Improving on Intel
In March 2010, CLC Bio released a de novo assembler that constructs whole genomes of any size, including human and plant genomes, on a single workstation computer. CLC Bio says that its de novo assembler algorithm runs 50 times faster than existing products, and deciphers complete datasets in just a few hours.
The company also adds that its assembler requires 48 gigabytes of RAM compared to others that need 300 gigabytes of RAM. The software engineers at CLC Bio accomplished this by creating new data-compression algorithms to take advantage of computing power inherent in Intel microprocessors that generally lies dormant.
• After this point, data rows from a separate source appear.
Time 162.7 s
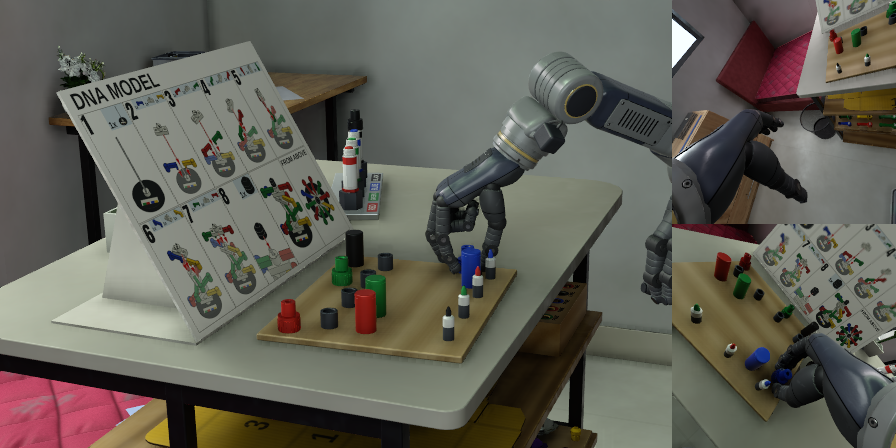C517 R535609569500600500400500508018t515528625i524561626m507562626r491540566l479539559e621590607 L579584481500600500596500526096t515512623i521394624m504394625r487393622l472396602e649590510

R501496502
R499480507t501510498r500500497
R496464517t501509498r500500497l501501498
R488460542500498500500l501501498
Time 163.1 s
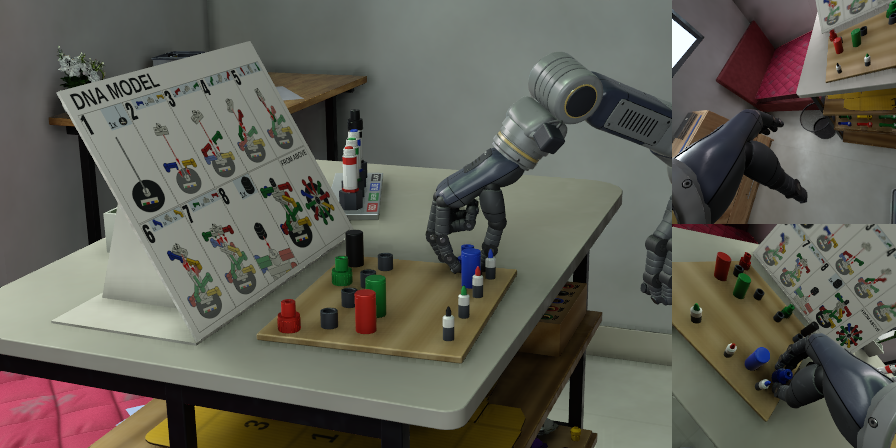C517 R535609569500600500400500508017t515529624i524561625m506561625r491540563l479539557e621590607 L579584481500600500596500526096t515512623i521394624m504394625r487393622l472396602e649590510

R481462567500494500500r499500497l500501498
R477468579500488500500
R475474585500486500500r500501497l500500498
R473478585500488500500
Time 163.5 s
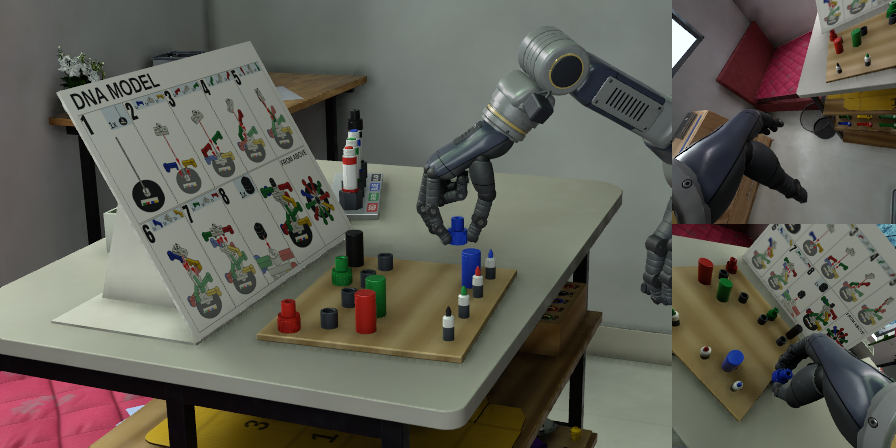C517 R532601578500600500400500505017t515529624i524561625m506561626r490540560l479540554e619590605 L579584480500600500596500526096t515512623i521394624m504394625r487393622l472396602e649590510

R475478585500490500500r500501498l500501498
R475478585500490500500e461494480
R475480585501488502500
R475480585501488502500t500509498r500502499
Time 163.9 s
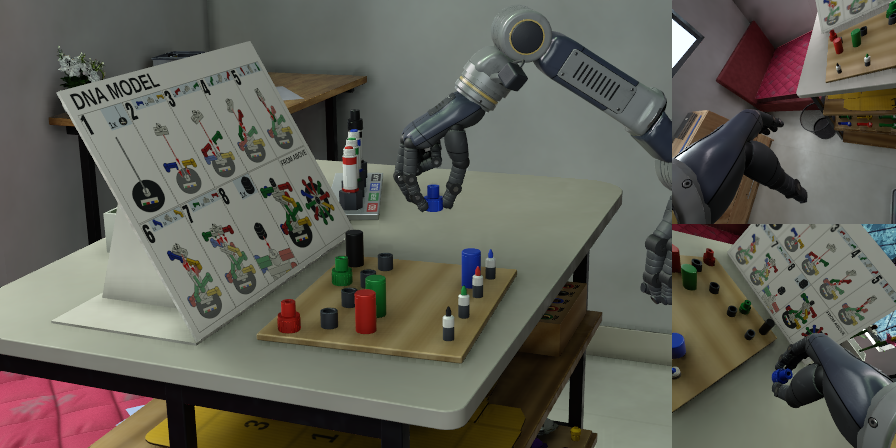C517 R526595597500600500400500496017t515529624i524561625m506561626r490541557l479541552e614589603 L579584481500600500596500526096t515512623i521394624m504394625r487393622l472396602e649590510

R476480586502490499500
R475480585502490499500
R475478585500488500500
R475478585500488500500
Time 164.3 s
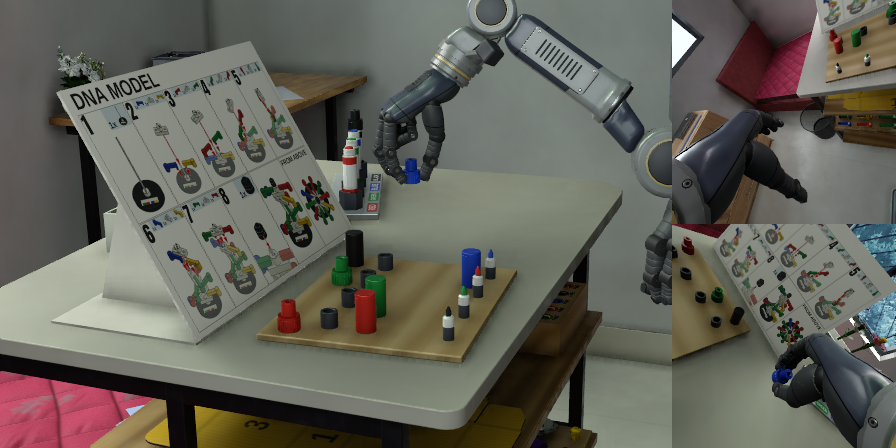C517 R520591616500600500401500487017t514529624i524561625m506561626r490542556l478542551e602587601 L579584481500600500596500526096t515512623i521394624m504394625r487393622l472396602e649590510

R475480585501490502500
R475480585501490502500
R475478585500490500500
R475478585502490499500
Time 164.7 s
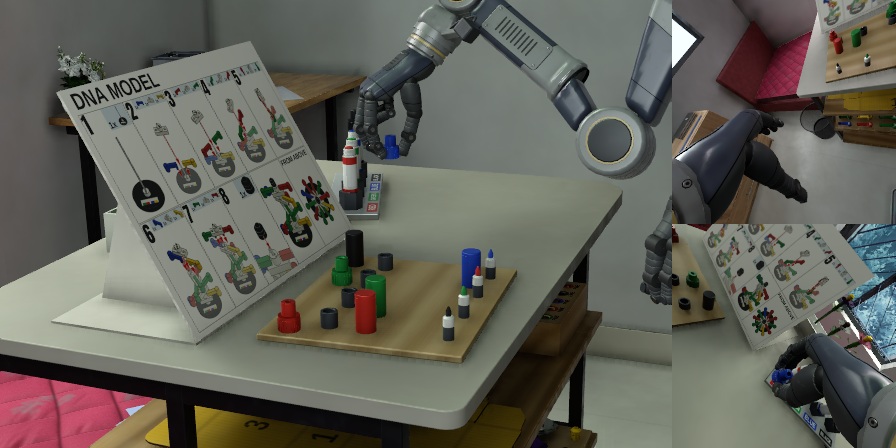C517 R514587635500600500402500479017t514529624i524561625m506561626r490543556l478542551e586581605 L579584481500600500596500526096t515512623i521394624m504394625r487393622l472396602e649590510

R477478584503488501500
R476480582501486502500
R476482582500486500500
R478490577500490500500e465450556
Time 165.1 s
All Intel microprocessors contain the MMX™ technology that runs many calculations in parallel. The MMX technology, added in 1996, was intended for handling complex graphics but never caught on. However, “our skilled computer programmers realized it was an ideal technology for bioinformatics, which also runs lots of parallel calculations,” says Knudsen. The company then harnessed this built-in function to speed bioinformatics calculations. “If you use our algorithm, you can crunch a lot more data,” he says.
CLC Bio’s de novo assembler works through an intuitive, user-friendly graphical as well as a command-line interface, according to Knudsen. The de novo assembler also combines datasets generated by different HTS instruments including those sold by Illumina, Roche, and Applied Biosystems.